This Manual describes aspects of configuring components of Dr.Web for UNIX Mail Servers designed for GNU/Linuxand FreeBSD. The Manual is intended for a person responsible for anti-virus protection and configuration of networks (hereinafter referred to as "Administrator").
Dr.Web for UNIX Mail Servers is designed to protect servers running on OSes of GNU/Linux family and FreeBSD from viruses and other types of malicious software, and to prevent distribution of threats designed for different platforms.
Main features of Dr.Web for UNIX Mail Servers:
1.Detection and neutralization of threats. Scans for malicious programs of all possible types (various viruses, including those that infect mail files and boot records, trojans, mail worms, and so on) and unwanted software (adware, joke programs and dialers).
Threat detection methods:
•signature analysis—a scan method allowing to detect known threats registered in virus databases;
•heuristic analysis—a set of scan methods allowing to detect threats that are not known yet;
•using Dr.Web Cloud service, which collects up-to-date information about recent threats and sends it to various products of Doctor Web.

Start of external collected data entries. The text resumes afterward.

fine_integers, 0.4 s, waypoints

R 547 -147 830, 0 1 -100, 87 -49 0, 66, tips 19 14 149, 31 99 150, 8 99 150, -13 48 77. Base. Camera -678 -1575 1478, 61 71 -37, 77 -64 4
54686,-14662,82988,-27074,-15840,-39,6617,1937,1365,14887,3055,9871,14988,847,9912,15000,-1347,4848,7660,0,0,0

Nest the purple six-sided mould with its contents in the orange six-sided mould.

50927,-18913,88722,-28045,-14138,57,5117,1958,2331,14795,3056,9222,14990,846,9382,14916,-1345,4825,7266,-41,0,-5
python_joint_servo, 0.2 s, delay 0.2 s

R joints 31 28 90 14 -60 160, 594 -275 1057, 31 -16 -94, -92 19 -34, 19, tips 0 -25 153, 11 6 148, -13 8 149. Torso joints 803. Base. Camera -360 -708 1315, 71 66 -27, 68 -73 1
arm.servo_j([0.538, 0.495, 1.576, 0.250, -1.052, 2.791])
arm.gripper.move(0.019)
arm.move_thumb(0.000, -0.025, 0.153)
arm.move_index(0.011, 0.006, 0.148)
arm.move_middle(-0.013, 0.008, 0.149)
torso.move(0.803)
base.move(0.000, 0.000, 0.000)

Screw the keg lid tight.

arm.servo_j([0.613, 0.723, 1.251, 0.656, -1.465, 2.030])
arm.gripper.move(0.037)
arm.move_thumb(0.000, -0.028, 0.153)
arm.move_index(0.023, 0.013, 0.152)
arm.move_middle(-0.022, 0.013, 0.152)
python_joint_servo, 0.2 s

Note that the heuristic analyzer may raise false-positive detections of legitimate software. Thus, objects that contain threats detected by the analyzer are considered “suspicious”. It is recommended that you choose to quarantine such files and send them for analysis to the Doctor Web anti-virus laboratory.
Scanning the file system at user request can be performed in two modes: full scan (scanning all file system objects) and custom scan (scanning selected objects—directories or files that satisfy specified criteria). Moreover, the user can start a separate scan of volume boot records and executables that spawned currently active processes. In the latter case, if a malicious executable is detected, it is neutralized and all processes spawned by this file are forced to terminate.

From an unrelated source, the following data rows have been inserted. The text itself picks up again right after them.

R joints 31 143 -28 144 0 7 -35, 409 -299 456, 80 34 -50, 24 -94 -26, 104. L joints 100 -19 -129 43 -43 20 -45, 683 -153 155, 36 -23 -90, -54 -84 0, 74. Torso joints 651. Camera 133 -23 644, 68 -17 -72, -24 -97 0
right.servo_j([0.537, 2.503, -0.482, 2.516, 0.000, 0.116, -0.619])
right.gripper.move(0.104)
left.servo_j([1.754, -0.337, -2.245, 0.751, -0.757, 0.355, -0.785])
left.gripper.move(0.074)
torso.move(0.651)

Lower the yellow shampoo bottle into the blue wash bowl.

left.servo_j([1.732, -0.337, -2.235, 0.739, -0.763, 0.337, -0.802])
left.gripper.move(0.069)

2.Email message scanning. The product supports the following modes of email message scanning:
•Mode of an external filter connected to the mail server (MTA). The product can be integrated with any mail server that supports interfaces for connection of external filters Milter, Spamd and Rspamd. In the filter mode, upon an initiative of MTA, all emails that arrive to the mail server are sent via the conjugation interface to Dr.Web for UNIX Mail Servers and scanned. Depending on the capabilities of the interface, Dr.Web for UNIX Mail Servers operating as a filter can:
▫Inform the server of email scanning results. In this case the mail server must independently process an email message according to received results (reject the delivery, add headers or modify email contents, if scanning result contains information about presence of threats).
▫Instruct the mail server to skip or reject an email message.

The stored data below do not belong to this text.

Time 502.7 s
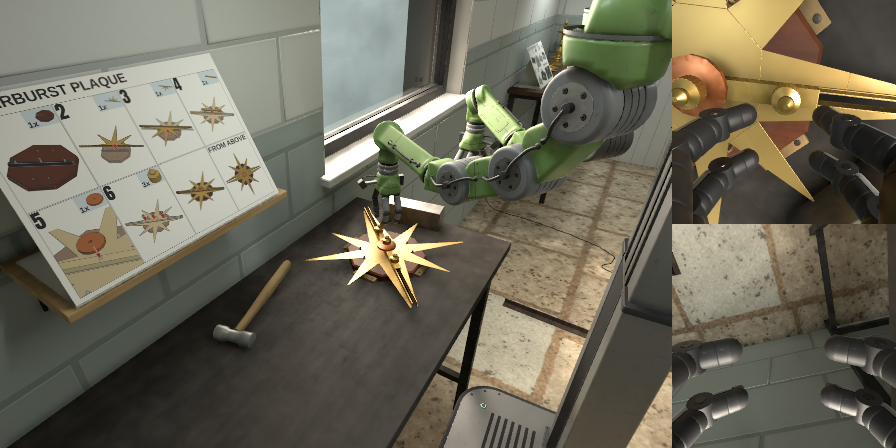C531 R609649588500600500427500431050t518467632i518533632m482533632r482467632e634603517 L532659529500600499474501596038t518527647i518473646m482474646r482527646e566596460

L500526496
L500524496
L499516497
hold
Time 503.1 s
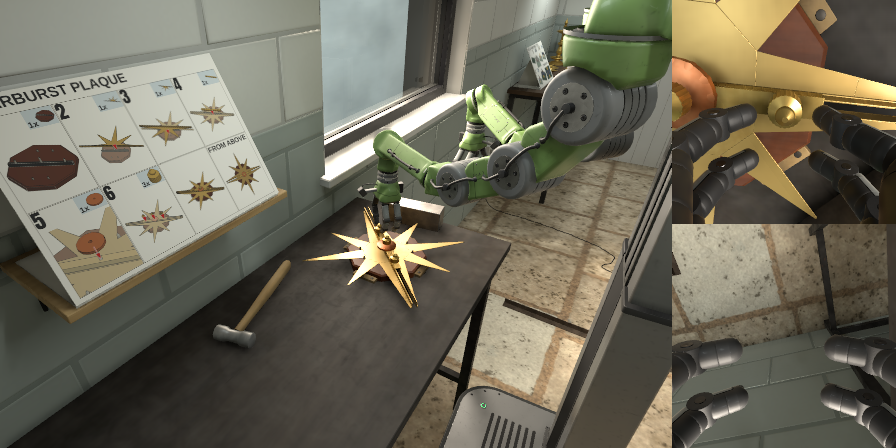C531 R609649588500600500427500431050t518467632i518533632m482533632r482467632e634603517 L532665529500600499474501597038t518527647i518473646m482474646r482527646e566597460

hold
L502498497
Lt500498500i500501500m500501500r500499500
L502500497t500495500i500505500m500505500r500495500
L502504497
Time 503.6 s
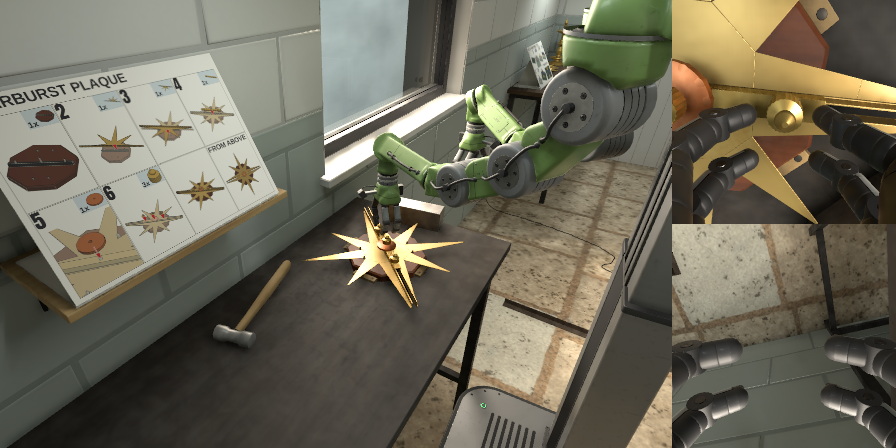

▫Modify an email message by adding the indicated headers or removing detected malicious or unwanted contents. Removed malicious contents are attached to the email message as an archive protected with a password. The recipient of the email message can request the password for unpacking the protected archive from the mail server administrator. If required, though not recommended, the administrator can configure the usage of the archives not protected with a password.
|
Sending commands to the mail server or returning a modified email message is supported only by the Milter interface. Spamd and Rspamd interfaces do not allow Dr.Web for UNIX Mail Servers to send servers commands and return the modified email message. One of two verdicts will be returned to the server: “email message is spam” or “email message is not spam”. In this case, for indirect modification of the rejected email message, you can use an action from the rules called REJECT<description>. The <description> parameter, if indicated, will be used as the Message header value added by the MTA to the message after scanning results. |
•Invisible proxy mode for mail protocols. In this mode, the product (using SpIDer Gate) acts as a proxy server embedded into the channel for sharing data between MTA and/or MUA transparently for the sharing parties and as a scanner of transmitted messages. The product can be transparently embedded into the main mail protocols: SMTP, POP3, and IMAP. In this mode, and also depending on capabilities of the protocol it is embedded into, Dr.Web for UNIX Mail Servers can pass the email message (either unmodified or having modifications in the form of added headers or after repacking) to the recipient or block its delivery, including the return of a valid protocol error to the sender or the recipient.
|
The transparent proxy mode is available only for GNU/Linux. |
Dr.Web for UNIX Mail Servers, depending on the distribution and settings, runs the following checks of email messages:
▫Detection of malicious attachments that contain threats;
▫Search for links to malicious websites or websites from the unwanted categories;
▫Detection of spam traits (both using the automatically updated rule base of spam filtering and the mechanism of checking the presence of a sender’s address in DNSxL black lists);
▫Compliance with the security criteria established by the administrator of the mail system independently (scanning of a body and headers of messages using regular expressions).
To scan links to unwanted websites, that can be present in email messages, the automatically updated databases of web resource categories bundled with Dr.Web for UNIX Mail Servers is used. Moreover, Dr.Web Cloud is requested to check the availability of information if the web source mentioned in the email message has been marked as malicious by other Dr.Web products.